6 Algorithms Every Aspiring Programmer Should Learn Early
In a world where coding skills are increasingly essential, aspiring programmers often wonder which algorithms are crucial to grasp early on. Insights from a CEO and a Distinguished Professor shed light on this important question, ensuring the advice comes from top-tier professionals. The article starts with a deep dive into the mastery of the Binary Search Algorithm and wraps up by emphasizing the importance of choosing the appropriate algorithm, featuring a total of six expert insights. These foundational algorithms form the backbone of efficient and effective programming.
- Master Binary Search Algorithm
- Implement Double Hashing
- Understand Algorithmic Mathematics
- Learn Gradient Descent
- Study Huffman Coding
- Choose Appropriate Algorithm
Master Binary Search Algorithm
One foundational algorithm that every aspiring programmer should learn early in their journey is the binary-search algorithm. This algorithm is critical because it introduces several key concepts that are essential for effective problem-solving and programming.
Binary search operates on sorted arrays and efficiently finds the position of a target value by repeatedly dividing the search interval in half. This contrasts with a linear search, which checks each element one by one, making binary search significantly faster, especially with large datasets, as it has a time complexity of O(log n). Understanding how binary search works not only enhances an aspiring programmer's ability to work with data structures effectively but also emphasizes the importance of algorithmic efficiency and the concept of divide-and-conquer strategies.
Additionally, mastering binary search lays the groundwork for learning more complex algorithms and data structures, such as trees and graphs, where similar searching techniques can be applied. Overall, binary search is a fundamental algorithm that fosters critical thinking and algorithmic reasoning, making it an essential part of any programmer's toolkit.
Implement Double Hashing
Double Hashing.
Hashing is one of the most important algorithms used to look up items in a set. It's used everywhere for efficient lookup (not just data indexing, but places such as packet processing in network equipment). Hashing operates faster than binary search or binary search trees. Unfortunately, many courses and textbooks discuss a form of hashing that uses "open addressing." Open addressing performs a linear search when two items hash to the same slot in the hash table. As a consequence, all items that hash to a given slot in the hash table will clump in the following slots. Double hashing takes just about the same effort to implement as open addressing and avoids clumping entries. Try it. Measure the performance for yourself as a hash table fills up, and you will never use open addressing again.

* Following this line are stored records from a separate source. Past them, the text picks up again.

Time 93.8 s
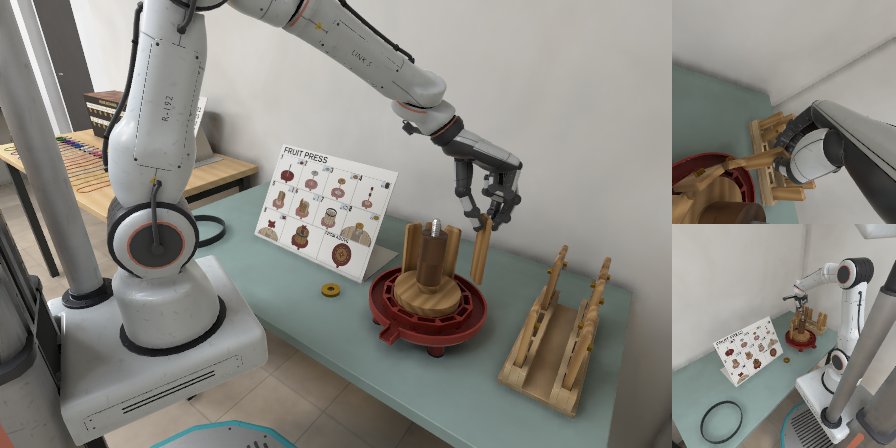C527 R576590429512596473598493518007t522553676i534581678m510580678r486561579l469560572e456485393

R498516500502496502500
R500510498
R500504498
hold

Understand Algorithmic Mathematics
It's not so much a specific algorithm, but the mathematics behind the algorithm. Taking simple binary searches or traversals through binary trees, or setting up permutations of n items—doesn't really matter the algorithm that is taught, but rather how to train a programmer to think through the mathematics behind the algorithm.

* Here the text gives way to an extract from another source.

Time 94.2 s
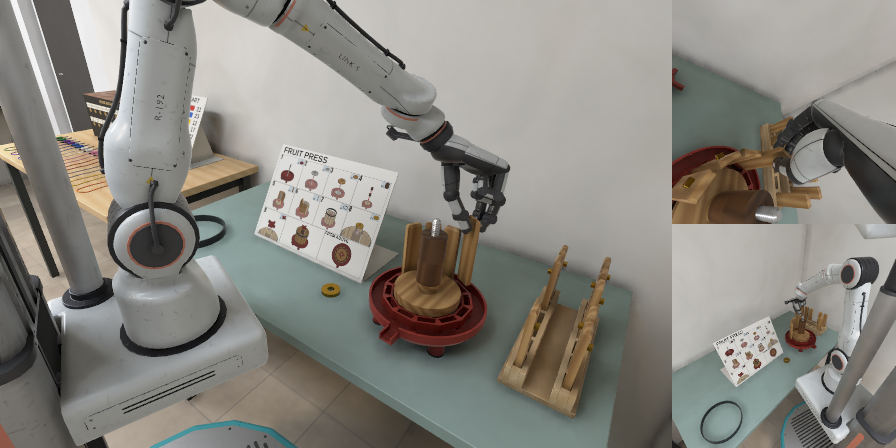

The more mathematics understood, the more creative and efficient a programmer can be in developing their own algorithms and discovering new ones in the future!
Learn Gradient Descent
Gradient Descent is a fundamental algorithm with many important applications, including areas of machine learning, deep learning, artificial intelligence, engineering, physics, and mathematics. Intuitively, in machine learning, the algorithm tries to minimize a first-order cost function of a neural network or minimize error in predictions, which are critical to efficient progress. The function involved needs to be differentiable and convex. However, there can also be some success with quasi-convex functions, which contain saddle points where the computational progress can stall or become trapped by local minima. In that case, second-order methods may be more effective. Some variations of the algorithm, like the momentum-based gradient descent, attempt to speed up the process by using information from past iterations of the algorithm. In mathematical physics, the predictor-corrector method can give numerical solutions of ordinary differential equations. Techniques from predictor-corrector methods can enhance the efficiency of gradient-descent algorithms, especially when compared to the results of stochastic-based methods.
Study Huffman Coding
Every aspiring programmer should learn Huffman coding. It is foundational, as it introduces the concepts of data compression and optimal encoding, which are critical in fields like file compression, cryptography, and telecommunications. Huffman is a beautiful algorithm that gives satisfying and tangible results.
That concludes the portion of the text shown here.